Та, вроде расслышав, с отчаянием:
- И Вы мне ничего не скажете... - Гальваническое покачивание головой.
Видя его шлепающие вялые губы, она пытается еще раз пояснить:
- Понимаете, я вроде бы слышу, что Вы говорите, но что... - это драма!..
Потеряв терпение, спрут отсоединяется от мышки и жестами выпроваживает растерянную старуху за дверь.
Это драма... А спрут не виноват, что он спрут.
Никто не в чем не виноват, думаю я, шагая за папиросами в ближайший круглосуточный киоск. Со времени введения комендантского часа их значительно поубавилось. И в этом тоже никто не виноват. Человек не виноват в том, что он не человек с одной стороны и слишком человек - с другой. Что его зад плачет по плетке и чтоб ее получить, он очень доходчиво просит об этом другого, который этому только рад. Никто не виноват, что человечество, то есть человек, не может жить без войны, впрочем, как и без смерти. А я - без папирос, почему и брожу по ночам, охотясь на киоски. И без мыслей, которые каждым впечатыванием тяжелого шага брожения, накомариваются в голову.
Хорошо быть ребенком. Дети не живут от сигареты до сигареты, не разъедают себе мозг кислотными мыслями, как будто когда-то давно потеряли что-то очень важное и не могут найти... Это, конечно, уже обо мне.
Недавно начало думаться, что потеряно мною очень важное чувство. Материнское. Или нет... матери. Чувство матери, которое не возникает рядом с матерью, которое возникло намного раньше ее появления в моей жизни. Материнское до матери. Это чувство благословенного вездесущего уюта, когда все хорошо, потому что плохого не ждешь, потому что плохого - не бывает; и когда все удивляет радостью; и когда тепло внутри, а наружный холод или голод, или боль - игра, в которую интересно играть. И только в снах получается уловить за хвост призрак этого чувства, и только в дреме возможно стало возможным понять, что это - полная отдача. Себя всему. Что равно себе в том числе. А если отбросить существующую математику, науку, на мой взгляд, плоскую и ненадежную (прародители процентного ада - математики, родители - спруты), то и без чисел, а - все во всем.

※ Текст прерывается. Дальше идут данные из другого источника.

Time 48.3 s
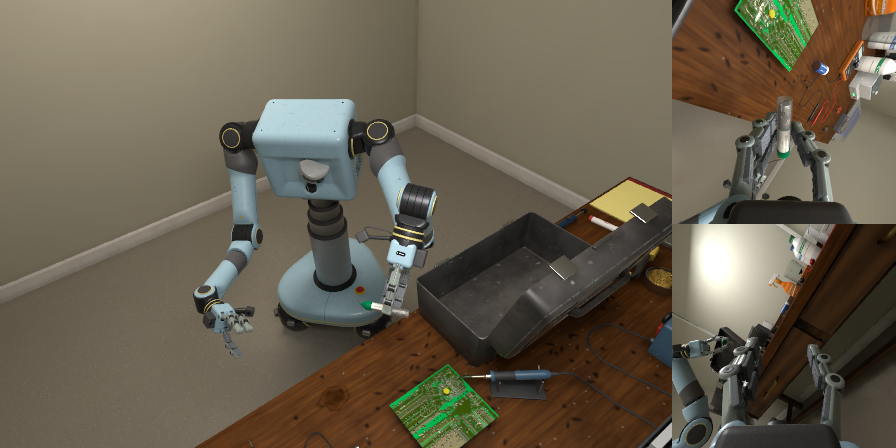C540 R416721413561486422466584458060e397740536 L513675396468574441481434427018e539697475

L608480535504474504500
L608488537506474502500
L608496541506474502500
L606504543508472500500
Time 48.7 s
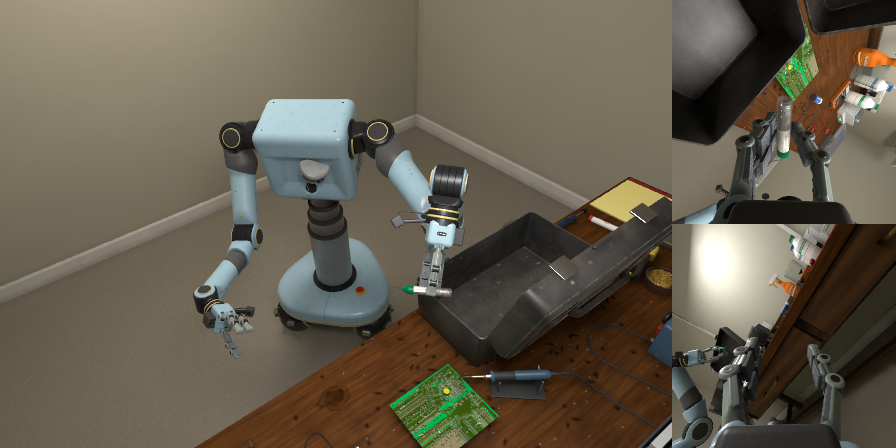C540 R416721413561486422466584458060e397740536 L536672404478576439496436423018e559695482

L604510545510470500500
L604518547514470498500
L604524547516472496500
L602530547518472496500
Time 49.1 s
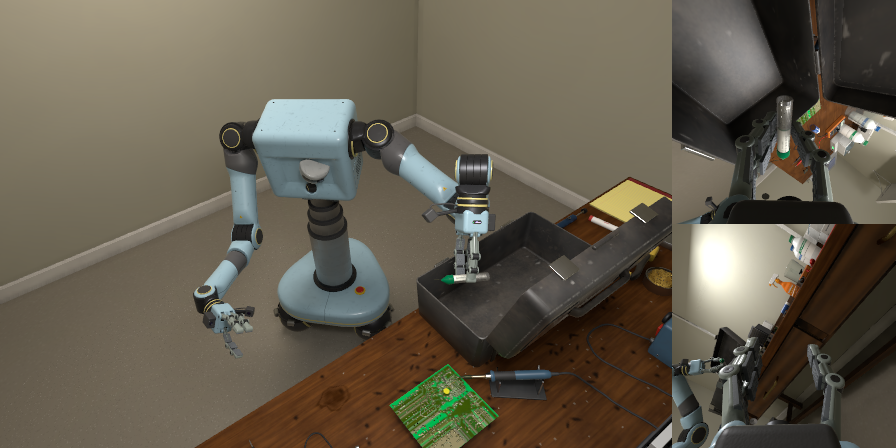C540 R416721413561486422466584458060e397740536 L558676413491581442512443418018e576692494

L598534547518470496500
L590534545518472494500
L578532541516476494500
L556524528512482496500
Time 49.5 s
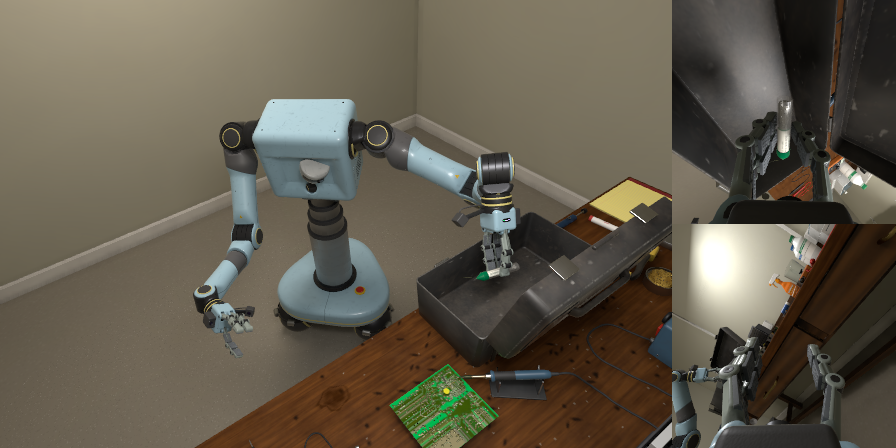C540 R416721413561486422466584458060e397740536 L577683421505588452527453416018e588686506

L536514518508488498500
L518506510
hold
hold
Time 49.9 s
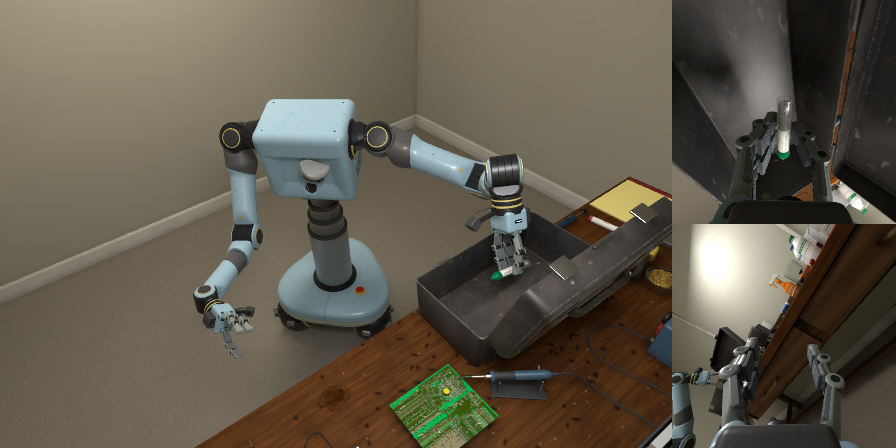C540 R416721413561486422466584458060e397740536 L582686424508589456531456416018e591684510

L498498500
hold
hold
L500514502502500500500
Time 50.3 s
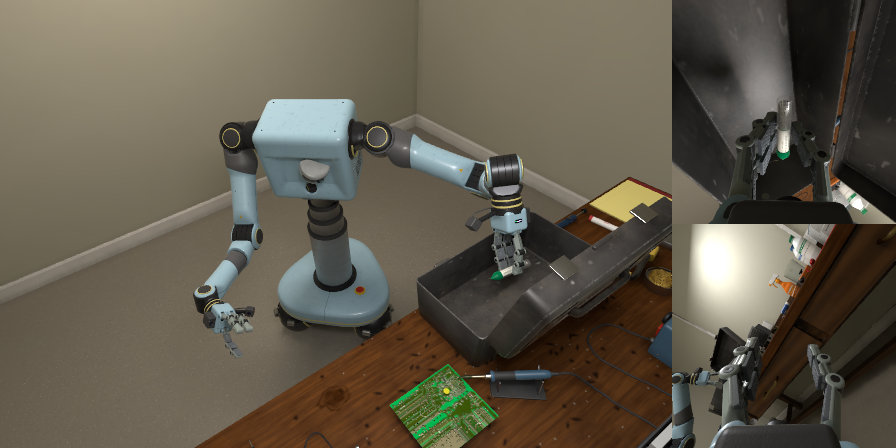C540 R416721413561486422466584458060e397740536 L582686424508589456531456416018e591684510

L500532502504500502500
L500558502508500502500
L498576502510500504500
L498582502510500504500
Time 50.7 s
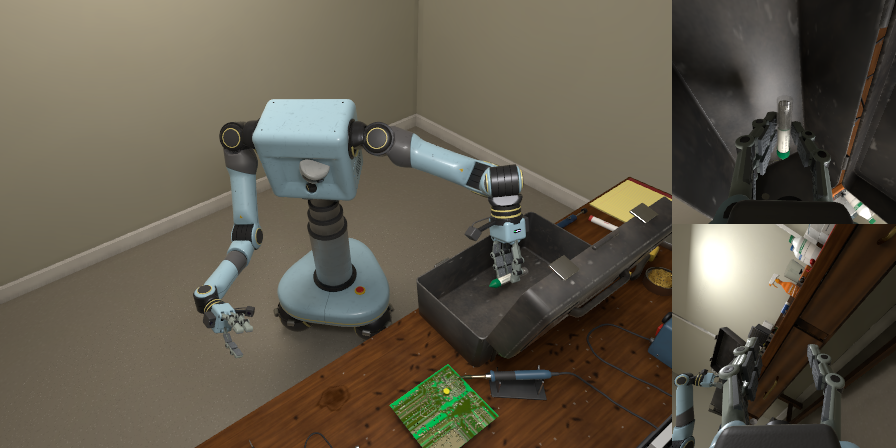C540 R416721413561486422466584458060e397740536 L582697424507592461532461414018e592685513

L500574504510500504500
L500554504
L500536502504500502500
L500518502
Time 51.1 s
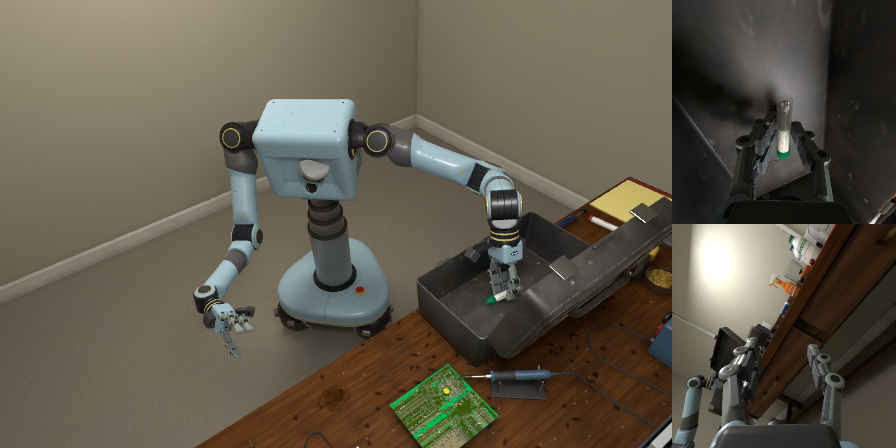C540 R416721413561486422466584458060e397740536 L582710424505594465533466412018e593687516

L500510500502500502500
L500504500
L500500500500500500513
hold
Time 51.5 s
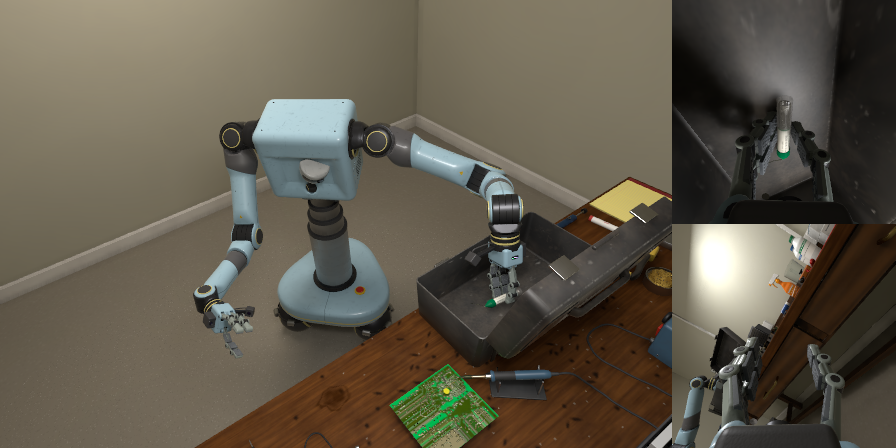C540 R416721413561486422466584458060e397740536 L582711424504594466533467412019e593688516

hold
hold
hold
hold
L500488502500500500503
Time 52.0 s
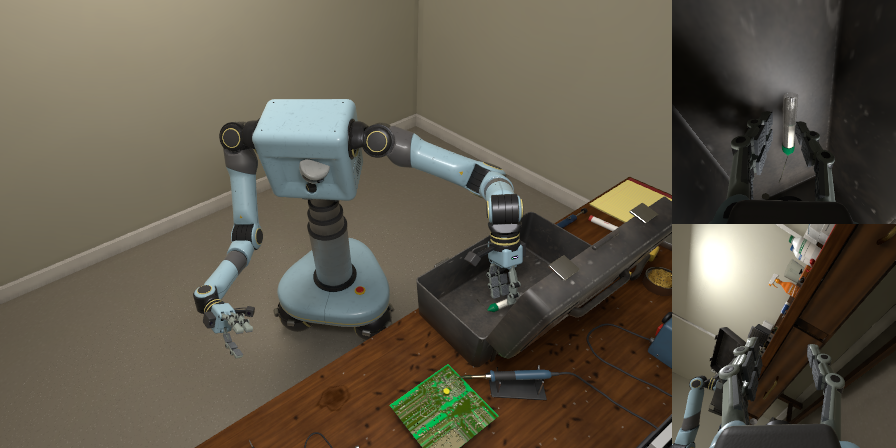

Когда это было утрачено, при каких обстоятельствах и как было можно мне отдать его, получив взамен папиросы, кислотное комарье, процентные ады во множестве, и эту бестолковую буквенную вязь, с трудом выталкивающую меня на пазлики пониманий вещей (тоже уменьшительно) - немыслимо.
Однако пропамять работает и без мыслей и пониманий, их порождая (если повезет). И вот остановившись среди ночной слякоти, свалявшихся куч снега вперемежку с грязью, острым, вроде дежавю, воспоминанием, ощущаю досаду - все это уже думалось и пыталось решиться! Видно, безуспешно. Может и не мною, но тем менее оснований надеяться на успех, который не вспоминается наряду с задачей. Маленький, корявый пере-, недо-человек, загнанный в глухую бесконечность, рвущий когтями хвосты просветов в попытках поймать потерянное важное.
Один из моих поэтов говорил, что видно пунктиром "после", что уже дано в наброске и надо идти, потому что не идтись не может. Думаю, что пока еще страдаю близорукостью и выбрасываю точку за точкой перед шагом, и каждая новая - сущее (уже) откровение. Каждая вчерашняя - пустота, которой я уже не вижу, так как невозможно по заданным нам условиям оказаться вчера. Память - продукт вчера, но не само вчера. Важно только то, что сейчас, а еще важнее - то, что у других (многих немногих).
Я в стадии расстроенного рояля. Он обижен расстроенностью, потому что помнит гармоничную настройку и корит себя за проявленную расхлябанность - не удержал. И помню, но не помню как... Пока играю регтаймы. Их можно, они частенько изображают расстроенность. Мне изображать не нужно. Я играю регтаймами.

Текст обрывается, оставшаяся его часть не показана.